Recently, wheeled mobile robots (WMRs) have increasingly been utilized in various fields, including industrial automation, logistics, healthcare, household tasks, and hazardous environments with limited human access^1,2,3,4,5,6. These versatile robots offer unparalleled flexibility and efficiency, capable of performing tasks either autonomously or with human oversight. Effective control is vital for their efficient operation and safety, allowing them to navigate, interact with their surroundings, and complete tasks accurately and efficiently. However, achieving precise and robust control is challenging due to the complex dynamics of WMRs and environmental uncertainties. Robustness is crucial for managing diverse operating conditions like WSS. These factors are key considerations in designing and controlling of WMRs, requiring robust control strategies to minimize their impact and enhance overall performance and safety.

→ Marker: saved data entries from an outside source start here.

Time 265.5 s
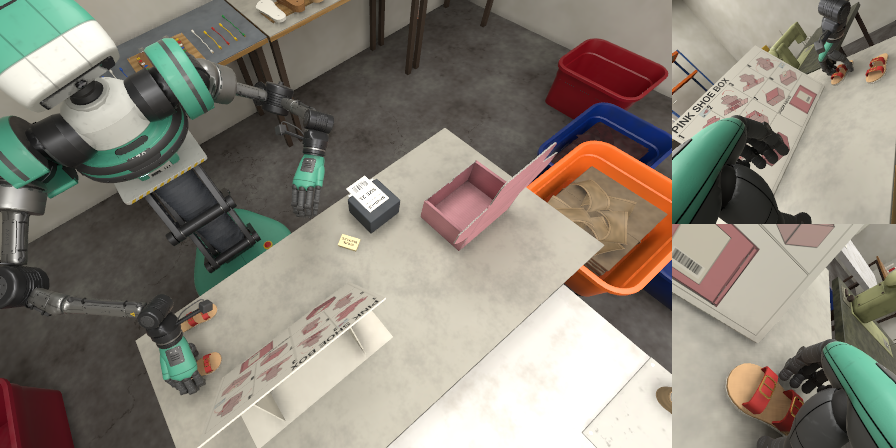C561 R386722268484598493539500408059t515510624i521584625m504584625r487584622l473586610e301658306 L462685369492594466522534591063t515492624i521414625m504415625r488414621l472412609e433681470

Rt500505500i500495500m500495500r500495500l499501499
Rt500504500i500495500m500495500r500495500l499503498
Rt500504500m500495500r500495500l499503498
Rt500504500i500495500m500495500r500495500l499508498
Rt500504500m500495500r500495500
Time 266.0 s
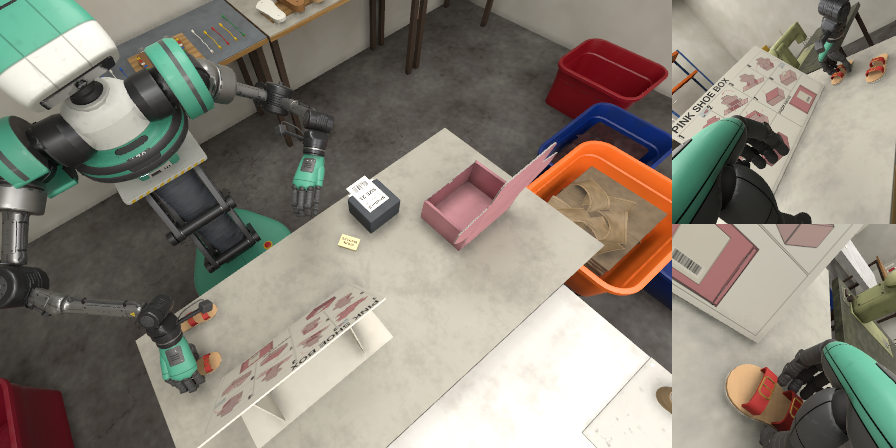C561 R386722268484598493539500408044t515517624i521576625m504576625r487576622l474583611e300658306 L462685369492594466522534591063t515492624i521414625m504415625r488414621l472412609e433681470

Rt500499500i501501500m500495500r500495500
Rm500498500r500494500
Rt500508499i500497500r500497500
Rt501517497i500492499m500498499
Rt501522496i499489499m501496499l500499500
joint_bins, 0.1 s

In literature, many dynamics model-based control methods have been investigated to enhance robot tracking performance like computed torque control^7,8, adaptive control^9,10, fuzzy logic control¹¹, neural network-based control^12,13, and sliding mode control (SMC)^14,15,16. Compared to other methods, SMC is often considered an effective control approach, particularly valued for its robustness in handling uncertainties, and external disturbances in nonlinear dynamic systems. SMC has been successfully applied to WMRs, ensuring system stability by driving it toward a desired trajectory or state¹⁷. Especially, it offers excellent tracking performance and stability with a relatively simple design process. Despite these advantages, SMC is not without its drawbacks. One of the primary limitations is that it only guarantees asymptotic stability due to utilizing the linear sliding function, meaning that the system’s state variables will eventually converge to the desired equilibrium point, it may take an indefinite amount of time to do so. This gradual convergence can be a significant limitation in applications where rapid stabilization is critical. Additionally, SMC is known for causing the chattering phenomenon, which involves rapid oscillations around the sliding surface due to high-frequency switching control actions.

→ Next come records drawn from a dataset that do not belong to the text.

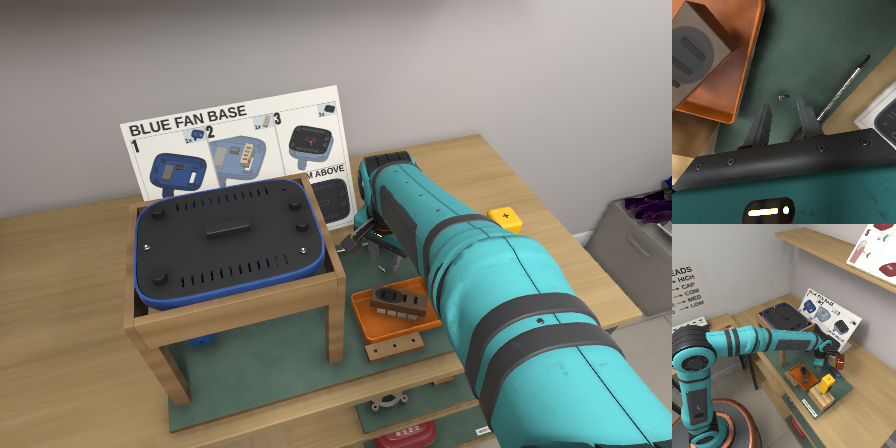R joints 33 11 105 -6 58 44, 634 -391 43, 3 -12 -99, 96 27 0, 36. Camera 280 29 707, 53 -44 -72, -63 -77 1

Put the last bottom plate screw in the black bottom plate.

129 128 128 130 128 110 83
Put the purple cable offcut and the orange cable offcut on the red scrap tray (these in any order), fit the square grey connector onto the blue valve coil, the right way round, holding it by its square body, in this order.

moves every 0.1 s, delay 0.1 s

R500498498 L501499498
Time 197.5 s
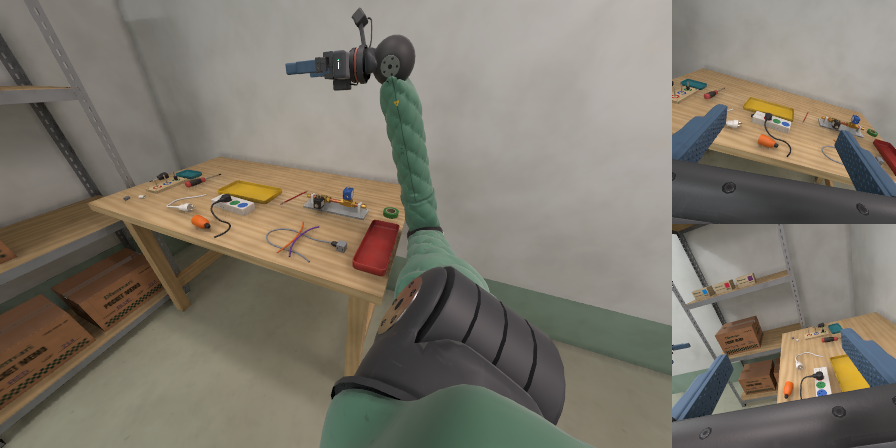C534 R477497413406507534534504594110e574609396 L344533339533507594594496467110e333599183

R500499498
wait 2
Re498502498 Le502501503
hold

Finite-time control is widely recognized as an effective control strategy, especially appreciated for its ability to stabilize the systems. Unlike traditional control methods, which typically guarantee asymptotic stability, where the system state approaches to desired equilibrium point as time goes to infinity, finite-time control ensures that the convergence occurs within a finite period of time. This characteristic is crucial for applications that require rapid stabilization and precise timing, such as robotics^18,19, aerospace systems^20,21, and electrical circuits²². In the SMC family, finite-time convergence and stability can be obtained by using non-linear sliding functions instead of linear one; for example, terminal sliding mode control (TSMC)²³, fast TSMC^24,25, non-singular TSMC^26,27, and non-singular fast TSMC (NFTSMC)^28,29,30. Besides its advantages, the convergence speed of finite-time control approaches can be notably influenced by the system’s initial conditions. In many practical scenarios, when the initial conditions deviate significantly from the nominal values for which the controller was designed, the system may experience slower convergence rates or fail to achieve the desired state within the specified finite time. To overtake the problem, fixed-time stability has been developed, which guarantees that system states reach a desired equilibrium within a predetermined, fixed amount of time regardless of the initial state³¹. By providing reliable and predictable convergence times, fixed-time stability continues to play a vital role in increasing the safety, performance, and reliability of modern control systems, such as spacecraft³², underwater vehicle³³, robot manipulators^34,35, and mobile robots³⁶.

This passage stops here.